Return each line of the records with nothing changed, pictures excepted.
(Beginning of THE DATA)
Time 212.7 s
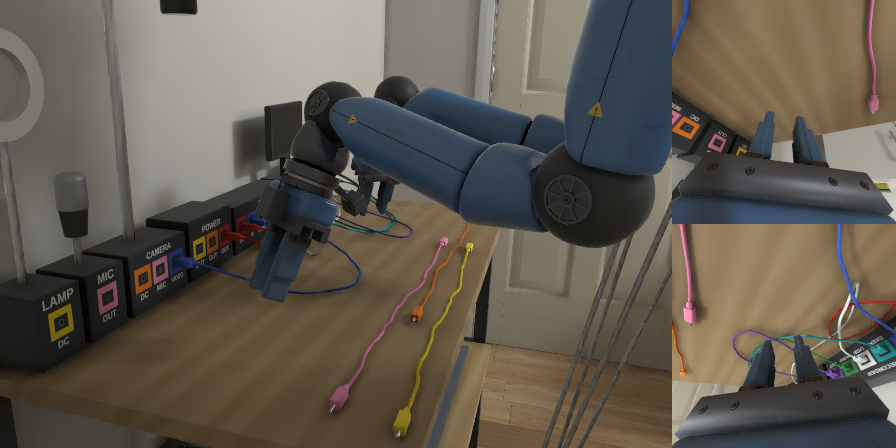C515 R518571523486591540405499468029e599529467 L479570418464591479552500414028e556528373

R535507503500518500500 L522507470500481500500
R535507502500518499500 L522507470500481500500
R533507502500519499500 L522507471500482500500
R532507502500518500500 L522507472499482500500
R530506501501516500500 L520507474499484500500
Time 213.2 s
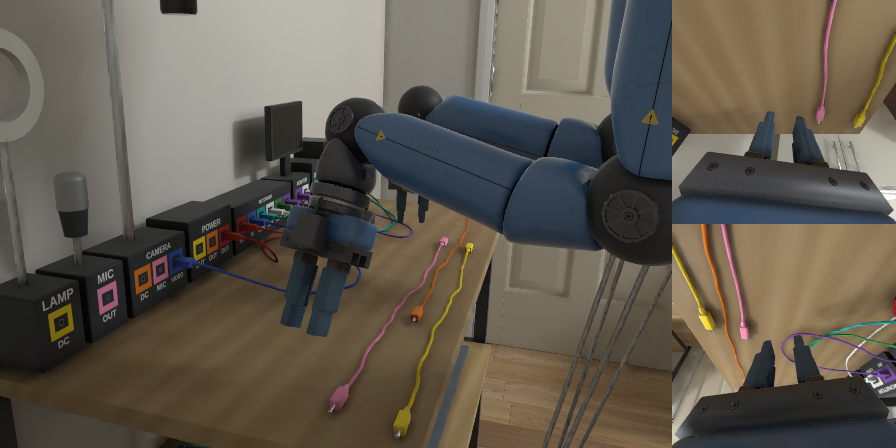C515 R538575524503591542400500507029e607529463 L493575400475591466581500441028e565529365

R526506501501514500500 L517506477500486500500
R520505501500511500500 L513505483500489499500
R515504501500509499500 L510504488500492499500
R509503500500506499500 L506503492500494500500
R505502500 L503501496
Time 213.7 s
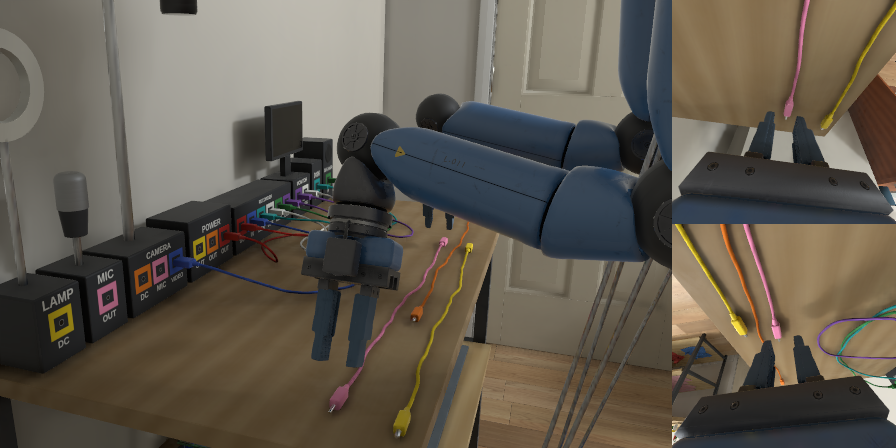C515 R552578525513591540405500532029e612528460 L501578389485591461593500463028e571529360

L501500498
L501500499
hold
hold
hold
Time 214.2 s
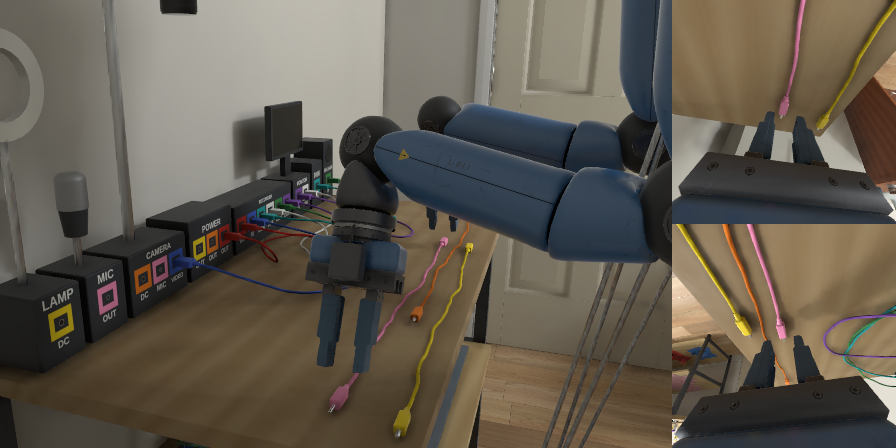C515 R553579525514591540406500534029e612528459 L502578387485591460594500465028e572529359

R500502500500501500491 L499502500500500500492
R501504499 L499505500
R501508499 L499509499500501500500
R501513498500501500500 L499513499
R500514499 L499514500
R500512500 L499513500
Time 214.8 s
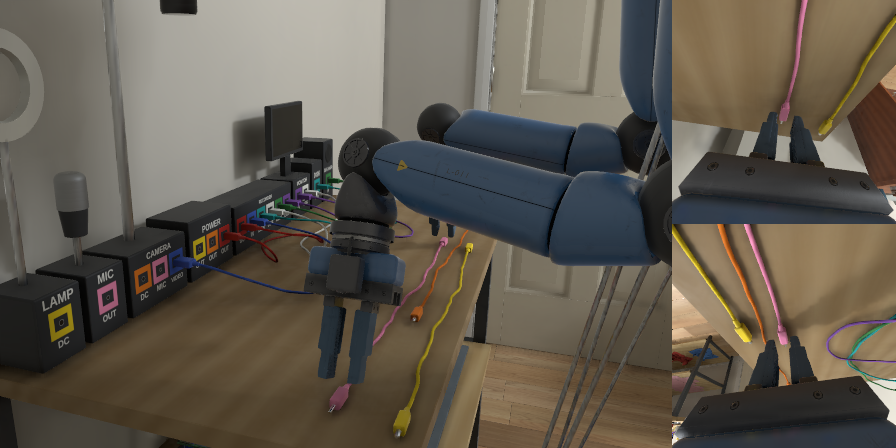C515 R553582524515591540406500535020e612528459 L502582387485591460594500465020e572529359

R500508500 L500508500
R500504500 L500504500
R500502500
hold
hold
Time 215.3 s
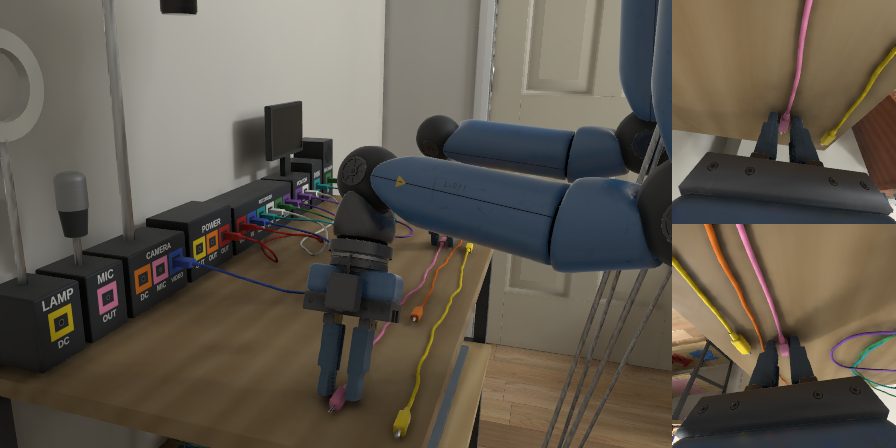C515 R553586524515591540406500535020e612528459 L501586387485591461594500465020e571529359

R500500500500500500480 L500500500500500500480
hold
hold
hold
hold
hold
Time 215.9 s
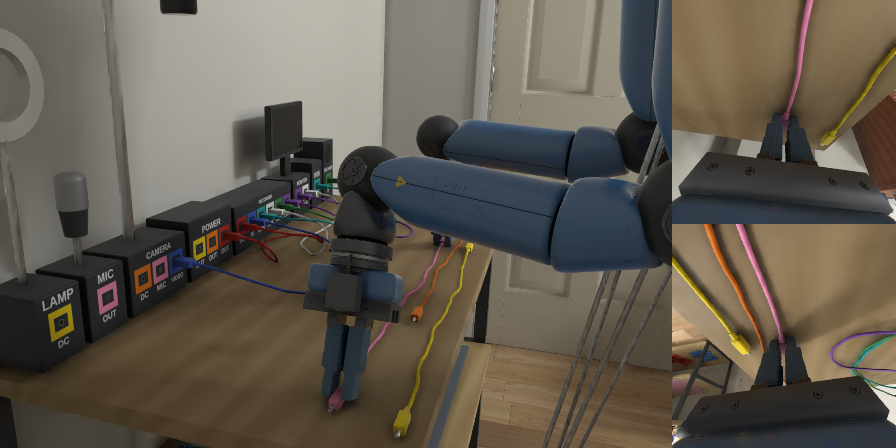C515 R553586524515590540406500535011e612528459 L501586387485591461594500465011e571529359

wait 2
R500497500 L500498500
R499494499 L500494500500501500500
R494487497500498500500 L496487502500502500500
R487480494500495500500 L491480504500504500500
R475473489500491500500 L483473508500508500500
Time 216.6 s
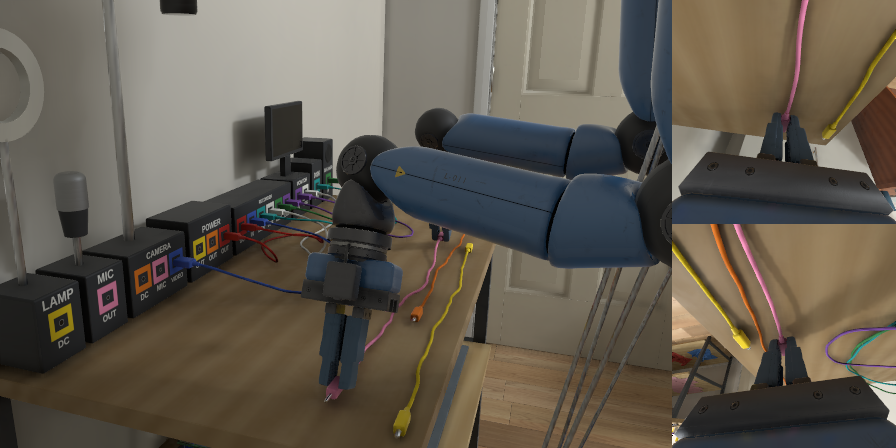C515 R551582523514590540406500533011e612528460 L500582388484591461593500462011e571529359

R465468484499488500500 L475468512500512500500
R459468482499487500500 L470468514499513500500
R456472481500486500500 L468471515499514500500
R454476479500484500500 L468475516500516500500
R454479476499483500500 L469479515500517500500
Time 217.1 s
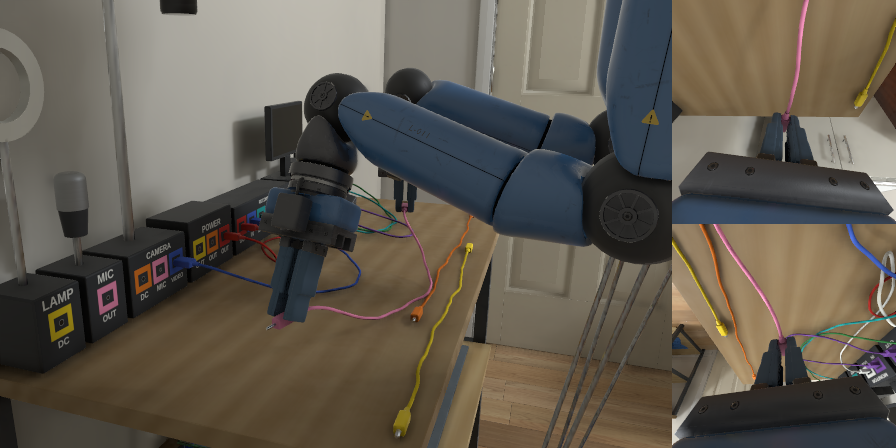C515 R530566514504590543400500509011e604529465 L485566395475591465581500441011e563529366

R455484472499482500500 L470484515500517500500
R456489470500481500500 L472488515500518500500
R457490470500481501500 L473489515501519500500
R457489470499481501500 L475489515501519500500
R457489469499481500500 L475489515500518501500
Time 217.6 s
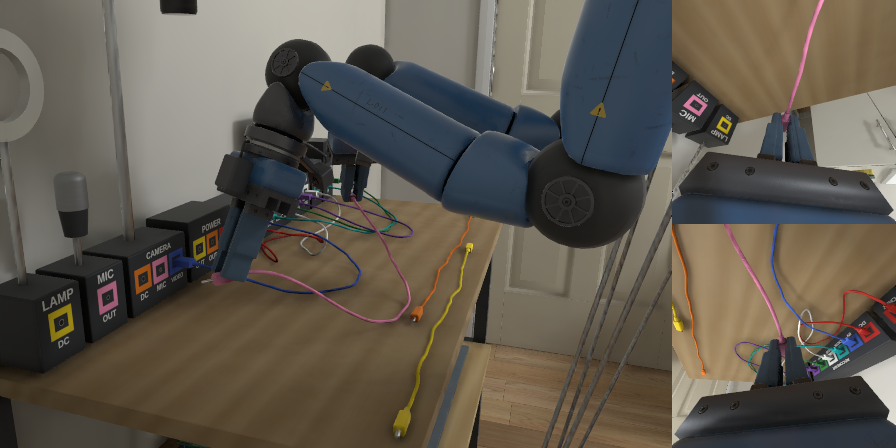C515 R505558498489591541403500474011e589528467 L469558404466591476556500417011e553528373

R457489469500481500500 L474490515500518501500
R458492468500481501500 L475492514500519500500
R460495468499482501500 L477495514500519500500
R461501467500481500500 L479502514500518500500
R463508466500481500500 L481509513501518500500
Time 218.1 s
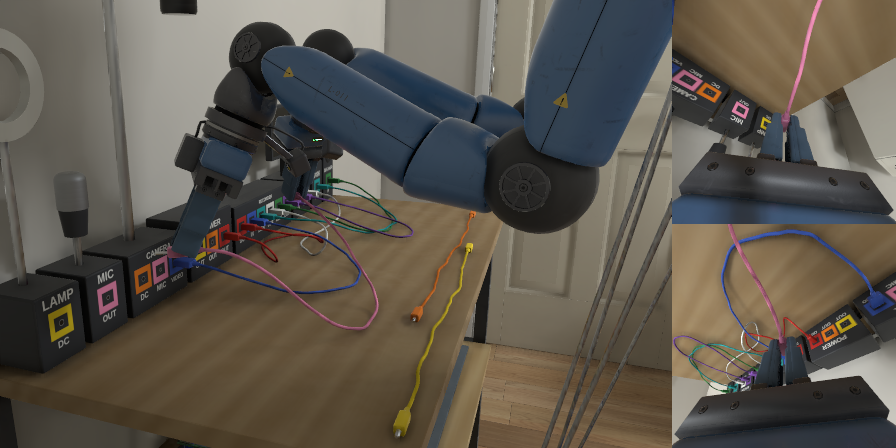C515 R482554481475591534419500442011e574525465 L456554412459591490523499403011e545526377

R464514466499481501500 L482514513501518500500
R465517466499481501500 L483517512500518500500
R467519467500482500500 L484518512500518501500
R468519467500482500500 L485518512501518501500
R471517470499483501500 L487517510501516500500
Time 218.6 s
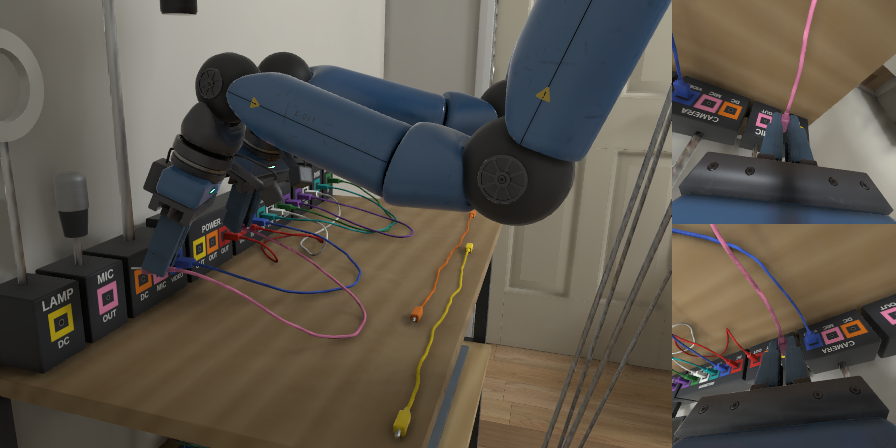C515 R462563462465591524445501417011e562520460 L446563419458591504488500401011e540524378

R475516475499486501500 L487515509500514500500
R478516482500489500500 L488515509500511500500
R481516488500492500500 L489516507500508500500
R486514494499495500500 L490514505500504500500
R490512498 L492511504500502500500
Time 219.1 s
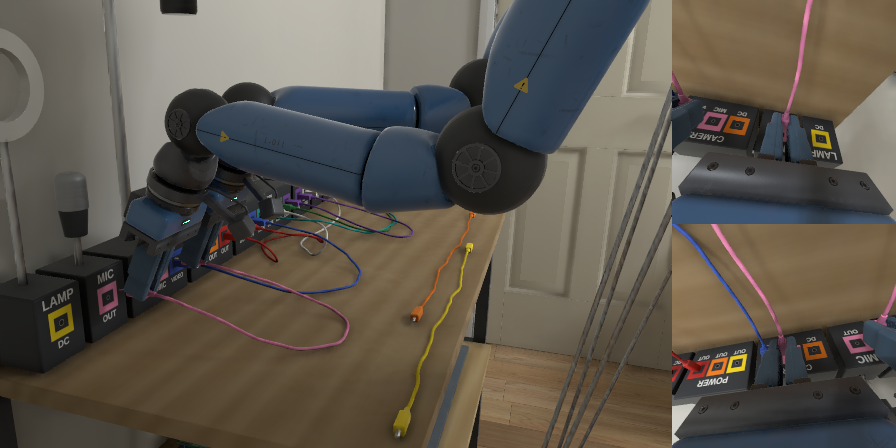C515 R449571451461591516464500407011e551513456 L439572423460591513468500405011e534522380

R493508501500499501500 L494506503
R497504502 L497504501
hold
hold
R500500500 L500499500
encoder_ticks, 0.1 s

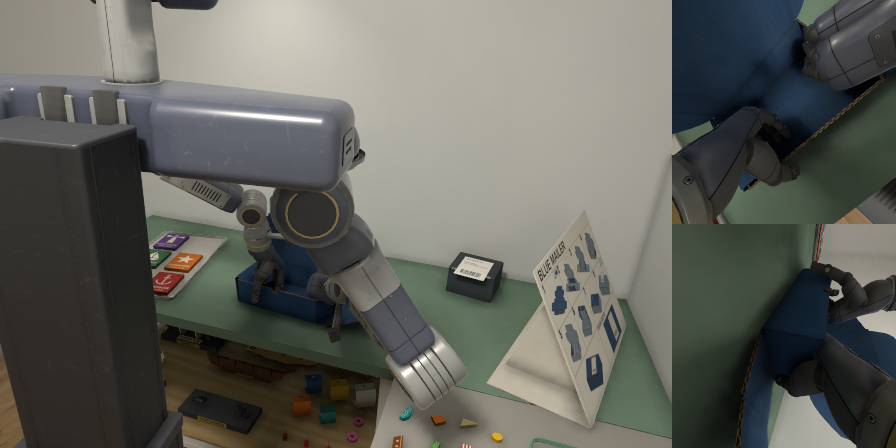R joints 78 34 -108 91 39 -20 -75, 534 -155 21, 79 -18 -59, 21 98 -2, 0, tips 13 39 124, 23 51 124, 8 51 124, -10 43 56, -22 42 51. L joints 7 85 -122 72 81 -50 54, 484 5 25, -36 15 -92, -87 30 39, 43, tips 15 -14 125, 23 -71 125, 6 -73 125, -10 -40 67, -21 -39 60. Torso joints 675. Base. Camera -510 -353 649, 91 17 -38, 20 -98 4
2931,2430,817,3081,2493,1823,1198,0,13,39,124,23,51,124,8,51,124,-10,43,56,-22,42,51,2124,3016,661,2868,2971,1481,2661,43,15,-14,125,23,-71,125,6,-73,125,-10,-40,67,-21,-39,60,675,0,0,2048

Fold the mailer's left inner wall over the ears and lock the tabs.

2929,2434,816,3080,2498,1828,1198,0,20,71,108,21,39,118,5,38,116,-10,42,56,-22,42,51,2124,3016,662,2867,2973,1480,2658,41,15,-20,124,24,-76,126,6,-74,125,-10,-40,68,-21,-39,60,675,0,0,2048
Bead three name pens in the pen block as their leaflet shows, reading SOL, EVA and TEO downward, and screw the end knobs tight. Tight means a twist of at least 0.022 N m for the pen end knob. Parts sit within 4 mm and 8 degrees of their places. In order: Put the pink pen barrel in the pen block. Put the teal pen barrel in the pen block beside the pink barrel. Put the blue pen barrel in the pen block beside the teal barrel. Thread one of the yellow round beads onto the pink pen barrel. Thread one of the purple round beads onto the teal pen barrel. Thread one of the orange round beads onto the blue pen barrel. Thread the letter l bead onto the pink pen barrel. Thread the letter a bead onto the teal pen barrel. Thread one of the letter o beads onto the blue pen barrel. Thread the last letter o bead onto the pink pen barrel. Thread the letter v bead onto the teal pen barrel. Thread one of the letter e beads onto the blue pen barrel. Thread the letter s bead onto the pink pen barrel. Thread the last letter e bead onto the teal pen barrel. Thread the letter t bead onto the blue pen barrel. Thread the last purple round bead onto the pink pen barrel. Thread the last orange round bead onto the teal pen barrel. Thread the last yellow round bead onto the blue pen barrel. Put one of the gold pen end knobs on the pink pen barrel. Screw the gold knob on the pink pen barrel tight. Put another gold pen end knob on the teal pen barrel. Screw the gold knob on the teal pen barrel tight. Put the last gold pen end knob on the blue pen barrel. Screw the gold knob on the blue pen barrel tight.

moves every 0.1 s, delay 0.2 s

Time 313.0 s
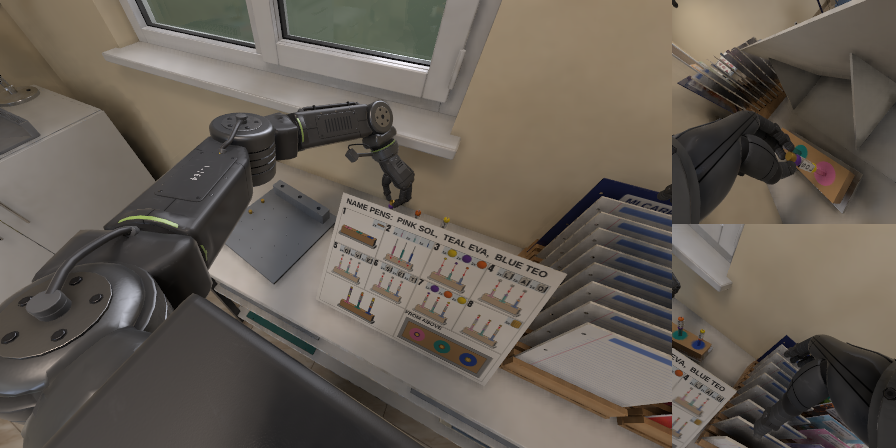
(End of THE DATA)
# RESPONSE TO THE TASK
Time 212.7 s
C515 R518571523486591540405499468029e599529467 L479570418464591479552500414028e556528373

R535507503500518500500 L522507470500481500500
R535507502500518499500 L522507470500481500500
R533507502500519499500 L522507471500482500500
R532507502500518500500 L522507472499482500500
R530506501501516500500 L520507474499484500500
Time 213.2 s
C515 R538575524503591542400500507029e607529463 L493575400475591466581500441028e565529365

R526506501501514500500 L517506477500486500500
R520505501500511500500 L513505483500489499500
R515504501500509499500 L510504488500492499500
R509503500500506499500 L506503492500494500500
R505502500 L503501496
Time 213.7 s
C515 R552578525513591540405500532029e612528460 L501578389485591461593500463028e571529360

L501500498
L501500499
hold
hold
hold
Time 214.2 s
C515 R553579525514591540406500534029e612528459 L502578387485591460594500465028e572529359

R500502500500501500491 L499502500500500500492
R501504499 L499505500
R501508499 L499509499500501500500
R501513498500501500500 L499513499
R500514499 L499514500
R500512500 L499513500
Time 214.8 s
C515 R553582524515591540406500535020e612528459 L502582387485591460594500465020e572529359

R500508500 L500508500
R500504500 L500504500
R500502500
hold
hold
Time 215.3 s
C515 R553586524515591540406500535020e612528459 L501586387485591461594500465020e571529359

R500500500500500500480 L500500500500500500480
hold
hold
hold
hold
hold
Time 215.9 s
C515 R553586524515590540406500535011e612528459 L501586387485591461594500465011e571529359

wait 2
R500497500 L500498500
R499494499 L500494500500501500500
R494487497500498500500 L496487502500502500500
R487480494500495500500 L491480504500504500500
R475473489500491500500 L483473508500508500500
Time 216.6 s
C515 R551582523514590540406500533011e612528460 L500582388484591461593500462011e571529359

R465468484499488500500 L475468512500512500500
R459468482499487500500 L470468514499513500500
R456472481500486500500 L468471515499514500500
R454476479500484500500 L468475516500516500500
R454479476499483500500 L469479515500517500500
Time 217.1 s
C515 R530566514504590543400500509011e604529465 L485566395475591465581500441011e563529366

R455484472499482500500 L470484515500517500500
R456489470500481500500 L472488515500518500500
R457490470500481501500 L473489515501519500500
R457489470499481501500 L475489515501519500500
R457489469499481500500 L475489515500518501500
Time 217.6 s
C515 R505558498489591541403500474011e589528467 L469558404466591476556500417011e553528373

R457489469500481500500 L474490515500518501500
R458492468500481501500 L475492514500519500500
R460495468499482501500 L477495514500519500500
R461501467500481500500 L479502514500518500500
R463508466500481500500 L481509513501518500500
Time 218.1 s
C515 R482554481475591534419500442011e574525465 L456554412459591490523499403011e545526377

R464514466499481501500 L482514513501518500500
R465517466499481501500 L483517512500518500500
R467519467500482500500 L484518512500518501500
R468519467500482500500 L485518512501518501500
R471517470499483501500 L487517510501516500500
Time 218.6 s
C515 R462563462465591524445501417011e562520460 L446563419458591504488500401011e540524378

R475516475499486501500 L487515509500514500500
R478516482500489500500 L488515509500511500500
R481516488500492500500 L489516507500508500500
R486514494499495500500 L490514505500504500500
R490512498 L492511504500502500500
Time 219.1 s
C515 R449571451461591516464500407011e551513456 L439572423460591513468500405011e534522380

R493508501500499501500 L494506503
R497504502 L497504501
hold
hold
R500500500 L500499500
encoder_ticks, 0.1 s

R joints 78 34 -108 91 39 -20 -75, 534 -155 21, 79 -18 -59, 21 98 -2, 0, tips 13 39 124, 23 51 124, 8 51 124, -10 43 56, -22 42 51. L joints 7 85 -122 72 81 -50 54, 484 5 25, -36 15 -92, -87 30 39, 43, tips 15 -14 125, 23 -71 125, 6 -73 125, -10 -40 67, -21 -39 60. Torso joints 675. Base. Camera -510 -353 649, 91 17 -38, 20 -98 4
2931,2430,817,3081,2493,1823,1198,0,13,39,124,23,51,124,8,51,124,-10,43,56,-22,42,51,2124,3016,661,2868,2971,1481,2661,43,15,-14,125,23,-71,125,6,-73,125,-10,-40,67,-21,-39,60,675,0,0,2048

Fold the mailer's left inner wall over the ears and lock the tabs.

2929,2434,816,3080,2498,1828,1198,0,20,71,108,21,39,118,5,38,116,-10,42,56,-22,42,51,2124,3016,662,2867,2973,1480,2658,41,15,-20,124,24,-76,126,6,-74,125,-10,-40,68,-21,-39,60,675,0,0,2048
Bead three name pens in the pen block as their leaflet shows, reading SOL, EVA and TEO downward, and screw the end knobs tight. Tight means a twist of at least 0.022 N m for the pen end knob. Parts sit within 4 mm and 8 degrees of their places. In order: Put the pink pen barrel in the pen block. Put the teal pen barrel in the pen block beside the pink barrel. Put the blue pen barrel in the pen block beside the teal barrel. Thread one of the yellow round beads onto the pink pen barrel. Thread one of the purple round beads onto the teal pen barrel. Thread one of the orange round beads onto the blue pen barrel. Thread the letter l bead onto the pink pen barrel. Thread the letter a bead onto the teal pen barrel. Thread one of the letter o beads onto the blue pen barrel. Thread the last letter o bead onto the pink pen barrel. Thread the letter v bead onto the teal pen barrel. Thread one of the letter e beads onto the blue pen barrel. Thread the letter s bead onto the pink pen barrel. Thread the last letter e bead onto the teal pen barrel. Thread the letter t bead onto the blue pen barrel. Thread the last purple round bead onto the pink pen barrel. Thread the last orange round bead onto the teal pen barrel. Thread the last yellow round bead onto the blue pen barrel. Put one of the gold pen end knobs on the pink pen barrel. Screw the gold knob on the pink pen barrel tight. Put another gold pen end knob on the teal pen barrel. Screw the gold knob on the teal pen barrel tight. Put the last gold pen end knob on the blue pen barrel. Screw the gold knob on the blue pen barrel tight.

moves every 0.1 s, delay 0.2 s

Time 313.0 s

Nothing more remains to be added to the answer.